Like many people I’ve spoken with, Dr. Weinstein assumed he was officially committed to the locked unit, but he did not recall a legal hearing. In fact, many of those I’ve talked with had actually signed themselves in, and Dr. Weinstein thought that was possible.

“When I wrote the New England Journal piece, it originated from a place of anger. I was voluntarily admitted to a private, self-pay psychiatric unit, and I was getting ECT. I was getting worse, not better. I was in a scary place, and I was deeply depressed. The day before, I had gone for a walk without telling the staff or following the sign-out procedure. They decided I needed to be in a locked unit, and when they told me, I was lying in bed.”

Upon hearing that he would be transferred, Dr. Weinstein became combative. He was medicated and taken to a locked unit in the hospital, placed in restraints, and put into a seclusion room.

“I’ve wondered if this could have been done another way. Maybe if they had given me a chance to process the information, perhaps I would have gone more willingly without guards carrying me through the facility. I wondered if the way the information was delivered didn’t escalate things, if it could have been done differently.” Listening to him, I wondered as well, though Dr. Weinstein was well aware that the actions of his treatment team came with the best of intentions to help him. I pointed out that the treatment team may have felt fearful when he disappeared from the unit, and as they watched him decline further, they may well have felt a bit desperate and fearful of their ability to keep him safe on an unlocked unit. None of this surprised him.
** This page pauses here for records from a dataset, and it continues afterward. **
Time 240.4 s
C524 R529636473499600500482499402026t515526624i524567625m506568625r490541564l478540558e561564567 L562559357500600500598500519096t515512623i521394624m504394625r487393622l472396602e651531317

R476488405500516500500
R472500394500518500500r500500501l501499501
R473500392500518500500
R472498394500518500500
Was Dr. Weinstein open to returning to a psychiatric unit if his depression recurs?

“A few months after I left, I became even more depressed and suicidal. I didn’t go back, and I really hope I’ll never have to be in a hospital again.” Instead, he notes that medication changes, cognitive-behavioral therapy, and sessions with his psychotherapist were helpful. “They changed my perspective.”

Dr. Weinstein also questions if he should have agreed to ECT. “I was better when I left the hospital, but the treatment itself was crude, and I still wonder if it affects my memory now.”

I wanted to know what psychiatrists might learn from his experiences with involuntary care. Weinstein hesitated. “It wasn’t the best experience, and I felt there had to be a better way, but I know everyone was trying to help me, and I want my overall message to be one of hope. I don’t want to complain, because I’ve ended up in a much better place, I’m back at work, enjoying my family, and I feel joy now.”

For psychiatrists, this is the best outcome from a story such as Dr. Weinstein’s. He’s much better, in a scenario where he could have just as easily have died, and he wasn’t traumatized by his care. However, he avoided returning to inpatient care at a precarious time, and he’s left asking if there weren’t a gentler way this could have transpired. These questions are easier to look at from the perspective of a Monday morning quarterback than they are to look at from the perspective of a treatment team dealing with a very sick and combative patient. Still, I hope we all continue to question patients about their experiences and ask if there might be better ways.

Dr. Miller, who practices in Baltimore, is coauthor with Annette Hanson, MD, of “ Committed: The Battle Over Involuntary Care ” (Baltimore: Johns Hopkins University Press, 2016).